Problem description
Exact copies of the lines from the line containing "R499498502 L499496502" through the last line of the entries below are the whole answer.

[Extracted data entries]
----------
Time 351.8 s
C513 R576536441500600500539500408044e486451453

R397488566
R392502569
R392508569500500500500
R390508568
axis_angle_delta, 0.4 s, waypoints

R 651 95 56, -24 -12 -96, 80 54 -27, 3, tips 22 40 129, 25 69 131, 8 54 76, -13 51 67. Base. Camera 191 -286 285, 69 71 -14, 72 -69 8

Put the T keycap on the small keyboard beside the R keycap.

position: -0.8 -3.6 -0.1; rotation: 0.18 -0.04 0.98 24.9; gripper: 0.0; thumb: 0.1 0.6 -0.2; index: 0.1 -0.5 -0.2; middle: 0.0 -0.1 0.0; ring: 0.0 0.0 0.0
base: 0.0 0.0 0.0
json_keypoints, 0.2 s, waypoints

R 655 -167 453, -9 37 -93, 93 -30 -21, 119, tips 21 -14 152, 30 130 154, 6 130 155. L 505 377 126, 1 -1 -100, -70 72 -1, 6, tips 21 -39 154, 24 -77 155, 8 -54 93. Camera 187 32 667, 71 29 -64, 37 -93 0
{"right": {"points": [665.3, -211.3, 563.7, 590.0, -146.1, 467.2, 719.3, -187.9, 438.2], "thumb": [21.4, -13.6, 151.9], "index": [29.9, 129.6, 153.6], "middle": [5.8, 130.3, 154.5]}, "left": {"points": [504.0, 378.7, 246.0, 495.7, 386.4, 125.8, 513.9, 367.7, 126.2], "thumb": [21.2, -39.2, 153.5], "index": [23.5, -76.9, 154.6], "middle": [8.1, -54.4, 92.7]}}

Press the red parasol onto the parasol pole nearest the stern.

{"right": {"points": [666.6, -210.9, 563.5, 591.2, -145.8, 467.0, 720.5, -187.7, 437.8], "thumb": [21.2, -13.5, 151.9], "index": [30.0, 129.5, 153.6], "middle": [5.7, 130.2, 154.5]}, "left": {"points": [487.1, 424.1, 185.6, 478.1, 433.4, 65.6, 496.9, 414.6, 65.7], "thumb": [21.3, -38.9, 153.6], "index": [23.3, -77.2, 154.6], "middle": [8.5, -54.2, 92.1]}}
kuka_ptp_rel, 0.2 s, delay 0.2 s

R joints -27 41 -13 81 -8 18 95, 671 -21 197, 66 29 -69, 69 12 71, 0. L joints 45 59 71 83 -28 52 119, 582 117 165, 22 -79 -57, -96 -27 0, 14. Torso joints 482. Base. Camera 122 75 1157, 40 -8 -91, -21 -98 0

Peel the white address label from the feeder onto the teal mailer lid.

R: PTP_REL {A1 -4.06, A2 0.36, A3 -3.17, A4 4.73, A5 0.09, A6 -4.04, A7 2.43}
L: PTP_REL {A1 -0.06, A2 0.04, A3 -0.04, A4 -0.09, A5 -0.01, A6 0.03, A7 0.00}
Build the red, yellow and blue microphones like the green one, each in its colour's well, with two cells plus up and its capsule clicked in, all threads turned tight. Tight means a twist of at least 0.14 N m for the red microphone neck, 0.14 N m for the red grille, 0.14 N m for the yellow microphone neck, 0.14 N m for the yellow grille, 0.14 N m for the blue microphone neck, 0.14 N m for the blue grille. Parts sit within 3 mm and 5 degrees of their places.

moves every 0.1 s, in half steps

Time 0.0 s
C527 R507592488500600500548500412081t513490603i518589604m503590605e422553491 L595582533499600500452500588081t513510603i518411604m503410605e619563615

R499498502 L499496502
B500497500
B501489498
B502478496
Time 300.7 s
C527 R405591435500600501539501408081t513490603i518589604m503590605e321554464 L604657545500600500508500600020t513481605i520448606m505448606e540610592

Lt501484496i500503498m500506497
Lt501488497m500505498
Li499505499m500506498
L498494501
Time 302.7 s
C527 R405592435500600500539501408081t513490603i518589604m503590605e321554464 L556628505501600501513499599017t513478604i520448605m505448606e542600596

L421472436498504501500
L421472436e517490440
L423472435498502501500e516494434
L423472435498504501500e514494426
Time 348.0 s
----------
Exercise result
R499498502 L499496502
B500497500
B501489498
B502478496
Time 300.7 s
C527 R405591435500600501539501408081t513490603i518589604m503590605e321554464 L604657545500600500508500600020t513481605i520448606m505448606e540610592

Lt501484496i500503498m500506497
Lt501488497m500505498
Li499505499m500506498
L498494501
Time 302.7 s
C527 R405592435500600500539501408081t513490603i518589604m503590605e321554464 L556628505501600501513499599017t513478604i520448605m505448606e542600596

L421472436498504501500
L421472436e517490440
L423472435498502501500e516494434
L423472435498504501500e514494426
Time 348.0 s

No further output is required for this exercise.